Rush forward, start cutting, he thought. Not much of a plan, but it was all he could think of.
He stayed for a long moment hesitating and then, taking a deep breath, rushed out and at it.
It immediately turned to face him and hissed. It scuttled toward him, the tips of its bonelike appendages thunking against the tunnel’s floor.
But before he’d gotten close enough to hit it with the cutter, something unsettling happened. One of the heads that had been dangling loose scrambled to the top of the body and launched itself at him. It struck him in the chest, wrapping a set of sinewy tendrils around his neck. It started to squeeze.

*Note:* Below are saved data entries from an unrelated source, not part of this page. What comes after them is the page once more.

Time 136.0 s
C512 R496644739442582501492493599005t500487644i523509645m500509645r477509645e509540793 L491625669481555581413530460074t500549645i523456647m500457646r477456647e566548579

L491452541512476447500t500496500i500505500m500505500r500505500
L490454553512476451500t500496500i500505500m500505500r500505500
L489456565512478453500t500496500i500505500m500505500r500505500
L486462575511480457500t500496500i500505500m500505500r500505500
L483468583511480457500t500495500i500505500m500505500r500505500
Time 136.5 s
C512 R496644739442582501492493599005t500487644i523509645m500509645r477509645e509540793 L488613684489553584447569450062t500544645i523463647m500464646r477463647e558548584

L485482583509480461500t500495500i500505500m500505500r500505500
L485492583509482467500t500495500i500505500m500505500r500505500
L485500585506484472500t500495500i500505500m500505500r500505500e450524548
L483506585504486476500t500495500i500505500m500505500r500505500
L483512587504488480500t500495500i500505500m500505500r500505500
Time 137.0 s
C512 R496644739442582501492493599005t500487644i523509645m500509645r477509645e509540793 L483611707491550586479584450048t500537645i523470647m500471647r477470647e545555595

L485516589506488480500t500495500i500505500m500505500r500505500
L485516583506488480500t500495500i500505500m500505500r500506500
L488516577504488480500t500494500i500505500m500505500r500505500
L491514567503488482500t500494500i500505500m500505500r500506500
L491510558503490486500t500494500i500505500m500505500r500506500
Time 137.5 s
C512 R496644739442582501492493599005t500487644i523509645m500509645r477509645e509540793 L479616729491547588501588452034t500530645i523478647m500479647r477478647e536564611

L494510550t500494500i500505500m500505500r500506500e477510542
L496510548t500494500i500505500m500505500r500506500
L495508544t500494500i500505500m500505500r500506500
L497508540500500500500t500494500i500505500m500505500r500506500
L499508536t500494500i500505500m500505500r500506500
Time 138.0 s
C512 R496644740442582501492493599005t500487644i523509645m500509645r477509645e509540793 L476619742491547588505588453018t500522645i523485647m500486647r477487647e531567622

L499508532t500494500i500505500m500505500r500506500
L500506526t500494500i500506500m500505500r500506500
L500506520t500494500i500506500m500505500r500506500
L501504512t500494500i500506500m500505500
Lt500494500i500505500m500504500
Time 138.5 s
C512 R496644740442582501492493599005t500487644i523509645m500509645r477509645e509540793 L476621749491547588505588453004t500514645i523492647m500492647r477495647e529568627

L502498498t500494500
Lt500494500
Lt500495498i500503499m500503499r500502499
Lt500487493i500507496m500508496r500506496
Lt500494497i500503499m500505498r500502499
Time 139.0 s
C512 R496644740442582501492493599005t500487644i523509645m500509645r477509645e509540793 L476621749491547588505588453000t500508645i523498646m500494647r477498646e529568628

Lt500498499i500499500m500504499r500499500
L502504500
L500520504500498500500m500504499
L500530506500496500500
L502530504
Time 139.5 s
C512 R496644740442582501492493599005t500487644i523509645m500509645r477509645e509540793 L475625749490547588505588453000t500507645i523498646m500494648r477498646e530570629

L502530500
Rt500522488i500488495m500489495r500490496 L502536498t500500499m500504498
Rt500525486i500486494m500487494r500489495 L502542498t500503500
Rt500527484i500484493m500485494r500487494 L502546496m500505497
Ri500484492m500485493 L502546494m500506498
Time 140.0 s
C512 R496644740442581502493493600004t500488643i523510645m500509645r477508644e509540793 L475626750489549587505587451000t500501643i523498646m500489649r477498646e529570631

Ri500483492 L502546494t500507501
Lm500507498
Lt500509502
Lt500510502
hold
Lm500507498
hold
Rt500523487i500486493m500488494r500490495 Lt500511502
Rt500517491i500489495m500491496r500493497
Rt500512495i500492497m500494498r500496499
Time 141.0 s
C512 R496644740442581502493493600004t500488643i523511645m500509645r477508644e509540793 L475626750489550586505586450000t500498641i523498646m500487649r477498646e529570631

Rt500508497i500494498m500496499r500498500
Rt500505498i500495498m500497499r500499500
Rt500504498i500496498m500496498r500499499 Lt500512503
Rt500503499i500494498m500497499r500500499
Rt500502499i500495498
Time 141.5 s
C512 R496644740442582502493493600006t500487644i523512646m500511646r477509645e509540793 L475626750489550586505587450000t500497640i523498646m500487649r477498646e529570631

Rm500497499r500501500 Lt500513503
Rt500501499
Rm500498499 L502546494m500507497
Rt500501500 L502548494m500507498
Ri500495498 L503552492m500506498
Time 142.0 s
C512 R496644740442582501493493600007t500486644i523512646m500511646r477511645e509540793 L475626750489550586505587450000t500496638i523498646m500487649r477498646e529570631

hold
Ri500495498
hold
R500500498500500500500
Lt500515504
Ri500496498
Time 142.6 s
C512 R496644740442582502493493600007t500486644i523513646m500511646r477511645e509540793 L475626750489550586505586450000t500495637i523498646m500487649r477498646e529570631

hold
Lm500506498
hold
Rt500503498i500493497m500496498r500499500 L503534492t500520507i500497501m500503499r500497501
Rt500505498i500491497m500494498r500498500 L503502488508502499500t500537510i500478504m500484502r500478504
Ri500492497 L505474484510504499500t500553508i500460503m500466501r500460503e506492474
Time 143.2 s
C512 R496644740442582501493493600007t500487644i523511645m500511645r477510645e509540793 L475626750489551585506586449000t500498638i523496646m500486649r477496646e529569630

Holy hell, he thought. He stumbled back, trying desperately to pry it off. The spiderthing was still coming, still scuttling forward, its other head alert and on top of its body now as well. He struck the one already on him hard with the side of the cutter, again and again. It loosened just a little, enough that he could breathe, and he forced his hand in between it and his neck and tore it off.
It tried to crawl up his arm and back to his neck, but he held it tight by its writhing tendrils and didn’t let go. The other head launched itself at him and he batted it down to the ground with the first head, stamping it to a pulp. The head in his hands he slammed into the wall, then cut in half with the plasma cutter.
The rest of the spiderthing was on him now. He sliced off the tip of one appendage, and it reared back on its three hind legs and struck at him with the remaining four. He managed to parry two of them successfully and dodge the third. The fourth, having just lost its tip to the plasma cutter, struck him hard but bluntly in the chest. He fell to the floor, the wind knocked out of him.